Personal details
- Born: January 7, 1946 Jashore, Bengal Presidency, British India
- Died: December 7, 2020 (aged 74) Combined Military Hospital, Dhaka
- Resting place: Banani graveyard, Dhaka
- Citizenship: Pakistan (before 1971) Bangladesh
- Awards: Bir Uttom

Military service
- Allegiance: Bangladesh
- Branch/service: Bangladesh Air Force
- Rank: Captain
- Battles/wars: Bangladesh Liberation War

= Akram Ahmed =

Akram Ahmed, BU (7 January 1946 – 7 December 2020) was a veteran of the Bangladesh Liberation War as a pilot as part of Operation Kilo Flight, the beginning of the Bangladesh Air Force. For his bravery in the war, the government of Bangladesh awarded him the title of Bir Uttom, one of a few civilians to have received the award.

== Early life ==
Akram Ahmed was born on 09 January 1946 in an aristocratic Bengali Muslim family in Jashore. In 1967, he was licensed as a commercial pilot. In April 1968, he joined Pakistan International Airlines as a pilot. He left for India on 07 April 1971 to participate in the War of Liberation.

== Career ==
In 1971, Akram Ahmed worked in the East Pakistan Plant Protection Directorate. At that time, the Plant Protection Directorate had its own crop duster to control insects. When the Bangladesh Liberation War started, he fled from Dhaka to India in May. There he met Khaled Musharraf and expressed interest in taking part in the ground war. Khaled Musharraf told him to stay in Agartala for some time. A few months later, the air wing of Mukti Bahini was formed. Ahmed took part in about 12 took part in the attack.
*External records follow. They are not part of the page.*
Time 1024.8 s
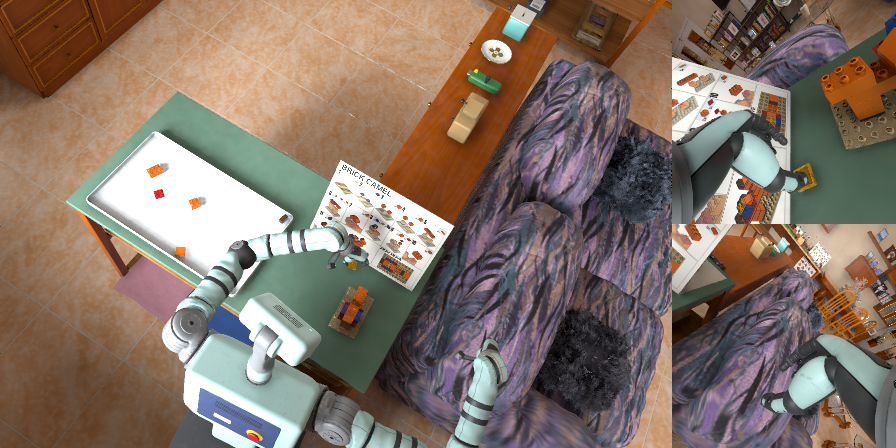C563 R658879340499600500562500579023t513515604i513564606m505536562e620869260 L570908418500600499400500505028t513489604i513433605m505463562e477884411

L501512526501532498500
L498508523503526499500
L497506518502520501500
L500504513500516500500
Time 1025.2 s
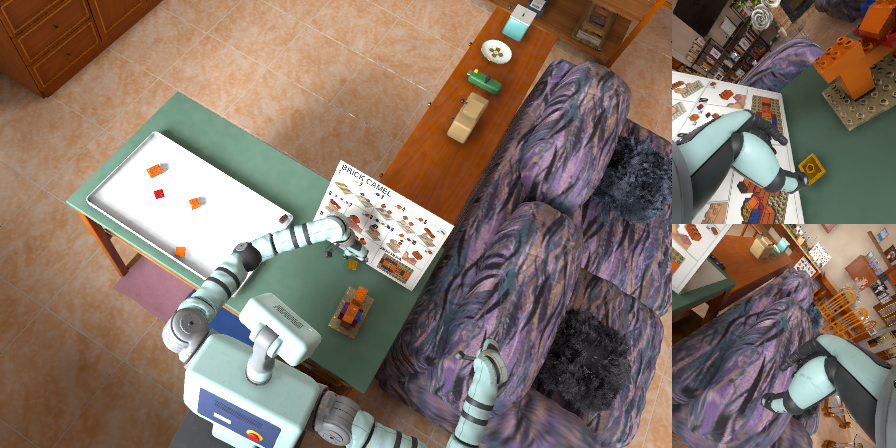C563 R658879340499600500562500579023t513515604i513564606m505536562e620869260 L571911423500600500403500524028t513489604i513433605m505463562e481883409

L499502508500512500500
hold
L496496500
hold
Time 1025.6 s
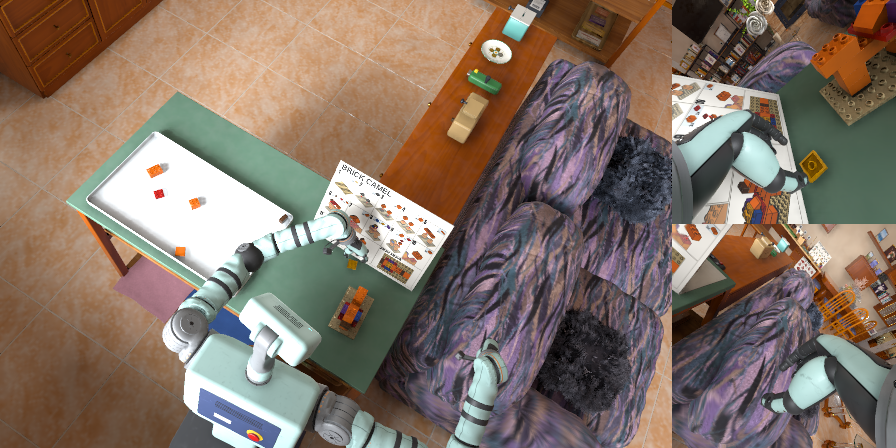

After midnight on 2 December 1971, Ahmed flew a small plane from an Indian airport to Bangladesh. He was accompanied by Shamsul Alam. Their target was the oil depot in Chittagong Port. They arrived at their target after flying for about three hours. They successfully bombed the airport with no navigation equipment except a compass.

After the Bangladesh Liberation War ended, Ahmed joined Bangladesh Biman, the national airline of Bangladesh. He was active in the Nirmul Committee.

Ahmed worked as a senior consultant for the Civil Aviation Authority of Bangladesh.

== Death ==
Ahmed died on 7 December 2020, at the Combined Military Hospital in Dhaka. He was hospitalized with pneumonia after catching COVID-19 during the COVID-19 pandemic in Bangladesh. He was buried in Banani graveyard with a guard of honor provided by the Bangladesh Air Force.